We have previously shared our standalone workflow for performing copy number analysis. The standalone version has been deprecated, and the functionality from this workflow has been incorporated into wf-human-variation, so we would recommend users switch over to using this sub-workflow.
The main functionality of the sub-workflow remains the same, with QDNAseq at its core. QDNAseq is an R package which determines the copy number status of bins, the size of which can be tuned by using the --bin_size
parameter at run time. Pre-calculated bin annotations are available for hg19 and hg38 for a range of bin sizes (1, 5, 10, 15, 30, 50, 100, 500, and 1000 kbp). If --bin_size
is not specified then a default of 500 is used. QDNAseq, is based on the commonly-used read depth strategy, which correlates the copy number of a region with the depth of coverage, so for example, a gain in copy number would have a higher depth than expected.
The sub-workflow outputs an HTML report, and Figure 1 shows an example of a copy number ideoplot from the report generated by running this sub-workflow. This example has resulted from the analysis of NA03623, a cell line sample obtained from the NIGMS Human Genetic Cell Repository at the Coriell Institute for Medical Research characterised as trisomy X and trisomy 18.

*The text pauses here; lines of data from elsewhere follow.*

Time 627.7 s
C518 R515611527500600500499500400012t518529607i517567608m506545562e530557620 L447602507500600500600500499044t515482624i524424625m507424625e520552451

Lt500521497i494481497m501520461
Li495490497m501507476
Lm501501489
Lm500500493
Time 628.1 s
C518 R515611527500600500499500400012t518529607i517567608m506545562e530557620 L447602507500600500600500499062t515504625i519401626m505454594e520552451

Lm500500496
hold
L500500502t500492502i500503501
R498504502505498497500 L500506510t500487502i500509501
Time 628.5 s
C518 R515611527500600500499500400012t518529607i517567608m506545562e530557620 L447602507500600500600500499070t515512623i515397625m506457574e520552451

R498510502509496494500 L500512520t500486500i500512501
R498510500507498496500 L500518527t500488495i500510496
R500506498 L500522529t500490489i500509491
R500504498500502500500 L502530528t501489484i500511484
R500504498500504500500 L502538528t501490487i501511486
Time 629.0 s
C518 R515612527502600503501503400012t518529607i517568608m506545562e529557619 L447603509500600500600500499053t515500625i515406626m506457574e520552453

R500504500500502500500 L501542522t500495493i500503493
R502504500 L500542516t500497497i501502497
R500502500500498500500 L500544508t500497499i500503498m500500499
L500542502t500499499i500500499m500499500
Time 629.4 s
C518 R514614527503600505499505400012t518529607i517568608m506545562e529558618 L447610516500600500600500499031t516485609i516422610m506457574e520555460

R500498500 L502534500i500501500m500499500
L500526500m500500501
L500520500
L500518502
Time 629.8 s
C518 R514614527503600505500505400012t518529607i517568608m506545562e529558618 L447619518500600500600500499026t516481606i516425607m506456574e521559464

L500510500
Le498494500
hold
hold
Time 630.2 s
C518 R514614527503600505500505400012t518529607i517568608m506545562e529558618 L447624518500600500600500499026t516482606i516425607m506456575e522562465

As CNV calling is now part of wf-human-variation, the example command has been updated accordingly:
nextflow run epi2me-labs/wf-human-variation --cnv --bam <PATH_TO_BAM> --ref <PATH_TO_REFERENCE> --bin_size <BIN_SIZE>
If the chosen bin size is incorrect, you may see the following R error when running the workflow:
Calculating correction for GC content and mappability2 Error in getGlobalsAndPackages(expr, envir = envir, globals = globals) :3 The total size of the 26 globals exported for future expression ('FUN()') is 778.60 MiB.. This exceeds the maximum allowed size of 500.00 MiB (option 'future.globals.maxSize'). The three largest globals are 'object' (435.98 MiB of class 'S4'), 'counts' (282.55 MiB of class 'numeric') and 'gc' (23.56 MiB of class 'numeric')4 Calls: estimateCorrection ... getGlobalsAndPackagesXApply -> getGlobalsAndPackages5 Execution halted
To assist with resolving this, the Applications team have provided some recommended bin sizes based on a 3.2Gb genome, which we are pleased to share below:
Bin size | Minimum read count (20/bin) | Optimal read count (200/bin) |
---|---|---|
15 | 4266666 | 42666666 |
30 | 2133333 | 21333333 |
50 | 1280000 | 12800000 |
100 | 640000 | 6400000 |
500 | 128000 | 1280000 |
1000 | 64000 | 640000 |
If the R error above is encountered, then please adjust the --bin_size
parameter accordingly. Recommendations for bin size may evolve in the future, and we will endeavour to keep the community up to date with best practice.